The Nuttall Encyclopaedia eBook

This eBook from the Gutenberg Project consists of approximately 2,685 pages of information about The Nuttall Encyclopaedia.

The Nuttall Encyclopaedia eBook

This eBook from the Gutenberg Project consists of approximately 2,685 pages of information about The Nuttall Encyclopaedia.

PFAeFERS, hot springs near a village of the same name in the Swiss canton of St. Gall; have been in use for 800 years.

PFAHLBAUTEN, lake dwellings of prehistoric date in Switzerland.

PFALZ, the German name for the Palatinate.

PFEIFFER, IDA, a celebrated traveller, born in Vienna; being separated from her husband, and having completed the education of her two sons and settled them in life, commenced her career of travel in 1842, in which year she visited Palestine, in 1845 visited Scandinavia, in 1846 essayed a voyage round the world by Cape Horn, in 1851 a second by the Cape of Good Hope, and in 1856 an expedition to Madagascar, returning at the end of each to Vienna and publishing accounts of them (1797-1858).

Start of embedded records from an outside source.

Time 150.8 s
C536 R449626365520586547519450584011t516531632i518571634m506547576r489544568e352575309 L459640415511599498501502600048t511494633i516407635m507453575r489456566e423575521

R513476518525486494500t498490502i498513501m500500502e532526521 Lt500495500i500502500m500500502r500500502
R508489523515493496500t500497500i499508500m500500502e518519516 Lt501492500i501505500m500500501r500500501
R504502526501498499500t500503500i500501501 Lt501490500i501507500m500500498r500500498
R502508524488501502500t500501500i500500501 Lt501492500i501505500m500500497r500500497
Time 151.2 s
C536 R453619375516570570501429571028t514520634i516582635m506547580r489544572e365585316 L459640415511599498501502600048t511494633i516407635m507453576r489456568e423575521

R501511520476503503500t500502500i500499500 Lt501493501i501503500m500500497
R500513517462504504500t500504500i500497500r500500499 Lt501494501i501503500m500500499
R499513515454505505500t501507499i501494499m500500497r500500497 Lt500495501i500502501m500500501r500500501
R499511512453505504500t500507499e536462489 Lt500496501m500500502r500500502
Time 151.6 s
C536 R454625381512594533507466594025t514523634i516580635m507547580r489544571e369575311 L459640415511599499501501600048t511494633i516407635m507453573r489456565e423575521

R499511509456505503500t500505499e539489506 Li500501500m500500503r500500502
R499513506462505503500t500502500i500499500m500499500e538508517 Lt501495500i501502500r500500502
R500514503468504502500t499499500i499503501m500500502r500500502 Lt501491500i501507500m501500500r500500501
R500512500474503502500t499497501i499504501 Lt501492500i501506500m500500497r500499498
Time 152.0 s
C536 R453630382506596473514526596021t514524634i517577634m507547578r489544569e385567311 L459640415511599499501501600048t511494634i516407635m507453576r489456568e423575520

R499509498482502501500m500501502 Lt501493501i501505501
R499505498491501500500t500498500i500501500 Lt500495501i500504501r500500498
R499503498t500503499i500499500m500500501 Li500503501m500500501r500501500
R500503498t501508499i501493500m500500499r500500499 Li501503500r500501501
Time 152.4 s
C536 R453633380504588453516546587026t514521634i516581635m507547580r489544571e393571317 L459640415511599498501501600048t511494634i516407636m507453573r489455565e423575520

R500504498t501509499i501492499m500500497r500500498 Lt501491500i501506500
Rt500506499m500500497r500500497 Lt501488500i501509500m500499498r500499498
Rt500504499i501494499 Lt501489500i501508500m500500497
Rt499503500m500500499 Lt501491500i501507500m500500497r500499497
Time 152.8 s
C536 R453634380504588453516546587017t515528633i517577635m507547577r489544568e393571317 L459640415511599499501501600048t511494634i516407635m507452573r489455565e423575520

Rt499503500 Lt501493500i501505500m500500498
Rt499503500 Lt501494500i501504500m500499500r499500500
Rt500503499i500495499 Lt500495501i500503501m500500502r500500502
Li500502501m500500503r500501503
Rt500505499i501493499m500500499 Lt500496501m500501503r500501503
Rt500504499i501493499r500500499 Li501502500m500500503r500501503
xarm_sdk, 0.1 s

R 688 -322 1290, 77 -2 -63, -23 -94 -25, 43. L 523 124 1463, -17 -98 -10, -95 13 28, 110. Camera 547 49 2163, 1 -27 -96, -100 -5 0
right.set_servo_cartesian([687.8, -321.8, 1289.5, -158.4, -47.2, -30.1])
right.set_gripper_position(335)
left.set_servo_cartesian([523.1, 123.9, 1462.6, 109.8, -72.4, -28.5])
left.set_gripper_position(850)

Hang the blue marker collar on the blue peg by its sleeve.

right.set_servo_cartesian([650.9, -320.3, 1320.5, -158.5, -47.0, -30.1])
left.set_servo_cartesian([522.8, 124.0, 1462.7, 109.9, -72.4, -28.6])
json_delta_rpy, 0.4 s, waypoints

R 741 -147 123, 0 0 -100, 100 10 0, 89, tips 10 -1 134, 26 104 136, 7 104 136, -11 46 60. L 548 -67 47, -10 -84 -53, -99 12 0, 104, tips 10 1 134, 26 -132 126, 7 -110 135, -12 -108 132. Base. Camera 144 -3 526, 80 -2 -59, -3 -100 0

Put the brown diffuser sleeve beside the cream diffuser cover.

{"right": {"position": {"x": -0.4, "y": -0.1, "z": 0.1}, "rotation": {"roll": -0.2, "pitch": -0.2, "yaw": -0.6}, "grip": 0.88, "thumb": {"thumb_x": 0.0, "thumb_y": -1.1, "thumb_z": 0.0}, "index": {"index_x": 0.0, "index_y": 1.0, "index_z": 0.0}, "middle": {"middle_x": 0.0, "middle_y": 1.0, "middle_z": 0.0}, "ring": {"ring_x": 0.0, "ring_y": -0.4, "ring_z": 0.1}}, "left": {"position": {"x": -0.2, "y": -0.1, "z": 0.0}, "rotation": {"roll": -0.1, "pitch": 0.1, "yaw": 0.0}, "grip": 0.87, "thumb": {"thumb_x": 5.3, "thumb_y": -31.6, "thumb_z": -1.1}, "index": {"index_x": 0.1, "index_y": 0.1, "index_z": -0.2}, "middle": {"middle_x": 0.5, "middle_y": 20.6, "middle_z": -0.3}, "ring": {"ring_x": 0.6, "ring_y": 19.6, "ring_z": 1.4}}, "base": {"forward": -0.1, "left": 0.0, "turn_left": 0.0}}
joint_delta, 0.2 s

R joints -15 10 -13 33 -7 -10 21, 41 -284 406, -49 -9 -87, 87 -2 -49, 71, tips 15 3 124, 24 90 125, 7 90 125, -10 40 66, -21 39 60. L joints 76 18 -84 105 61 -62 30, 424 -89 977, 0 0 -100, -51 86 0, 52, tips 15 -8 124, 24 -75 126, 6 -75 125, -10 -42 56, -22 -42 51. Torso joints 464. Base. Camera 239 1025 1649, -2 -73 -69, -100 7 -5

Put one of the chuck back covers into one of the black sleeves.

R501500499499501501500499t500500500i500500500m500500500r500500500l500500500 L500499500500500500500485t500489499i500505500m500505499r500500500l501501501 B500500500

PFFLEIDERER, OTTO, a philosophical theologian, born in Wuertemberg, professor at Jena, and afterwards at Berlin; has written on religion, the philosophy of it and sundry developments of it, in an able manner, as well as lectured on it in Edinburgh in connection with the Gifford trust, on which occasion he was bold enough to overstep the limits respected by previous lecturers between natural and revealed religion, to the inclusion of the latter within his range; b. 1830.

PFORZHEIM (29), manufacturing town in Baden, in the N. of the Black Forest; manufactures gold and silver ornaments, and has chemical and other factories.

PHAEDRUS, a Latin fabulist, of the age of Augustus, born in Macedonia, and settled in Rome; originally a slave, was manumitted by Augustus; his fables, 97 in number, were written in verse, and are mostly translations from AEsop, the best of them such as keep closely to the original.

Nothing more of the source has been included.